Burgess in a sense rewrote the incident from the hoodlum's perspective.

Burgess also hated Kubrick's movie version of his story.
 

Gizzard said:
I look at Clockwork Orange as just showing you Alex. "Here he is. What are you going to do about him?" I don't think Kubrick has a position or a solution to the problem.



Kubrick seemed pretty cynical about incarceration. He seemed pretty cynical about everything that Alex tried out frankly. (One of my favorite sequences is seeing what Alex learns from his brush with religion.)

I doubt any of us could deign speak for Kubrick's true intention...that's what pretentious film school instructors are for. However, an oft-cited, if underdiscussed point of the film is that it's most powerful emotional release is also it's subtlest. Alex, whom the entire first third of the film sets you up to hate...becomes an object of abject pity...actually a 'victim' when put into the hands of a purportedly well-intentioned state. You spend the last third of the film feeling for the guy...only to be jarred in the last scene when it hits home...just who you've been sympathizing with.

A subtle yet strong anti-absolutist, and libertarian message, to be sure.
 

Tom Cashel said:
Hey, for those of you who've seen 2001,
any theories on what Kubrick was on about when he kept "The Blue Danube" waltz playing for about 10 min. after "THE END," with a black screen?
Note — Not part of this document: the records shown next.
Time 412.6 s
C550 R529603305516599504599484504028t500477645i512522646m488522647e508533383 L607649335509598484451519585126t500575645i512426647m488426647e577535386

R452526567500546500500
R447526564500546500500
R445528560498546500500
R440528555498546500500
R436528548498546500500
My personal theory is that it dovetails with the film's themes: just as there is more than we know outside the boundaries of what we call "universe," there is more outside the boundaries of what we call "film." Unseeable perhaps, but there nonetheless. Whaddya think?

I think you're onto something with that one. It would definitely fit Kubrick an the style of 2001.
 

devilish said:
<SNIP>Burgess also hated Kubrick's movie version of his story.
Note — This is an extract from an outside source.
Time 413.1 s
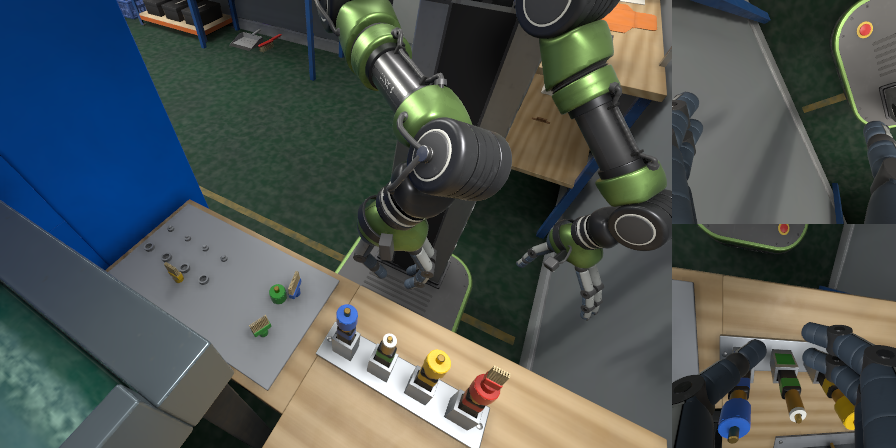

Largely because it's missing the 21st Chapter of the book, which was also cut from the first print run. Does that chapter feel, I don't know, out of place? Yes, and Kubrick, it would seem, agrees, hence its omission.
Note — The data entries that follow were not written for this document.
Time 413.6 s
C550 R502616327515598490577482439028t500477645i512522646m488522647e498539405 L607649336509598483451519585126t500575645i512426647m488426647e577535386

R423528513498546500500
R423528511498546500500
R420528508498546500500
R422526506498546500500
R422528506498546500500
It does, however, complete the story, and for that alone, it should have been in there. Without it, the film is even more shocking and repulsive, as "nothing to see here" said. It changes the whole angle.
 


Basically, Alex grows up. He gets a cushy government job in (IIRC) a music archive as compensation for what was done to him.

He does try to do the whole gang thing on the side again, but this time around, he's much older than the other members - what amuses them bores him, the way they throw around money annoys him (now that he actually works for a living - cushy job or not), and staying up all night when you actually have to show up for work the next day isn't quite as appealing.

A few things happen that reinforce his perception that what he's playing at is pointless, including a meeting with one of his old gang buddies, now happily married and very respectably middle-class - and he basically decides that he's done with the things he did as a kid, and it's time to move on. Very similar to the ending of Trainspotting in some ways - "You think we're so different? Well, from now on, I'm going to be just like you. Job, wife, family. How do you like that?"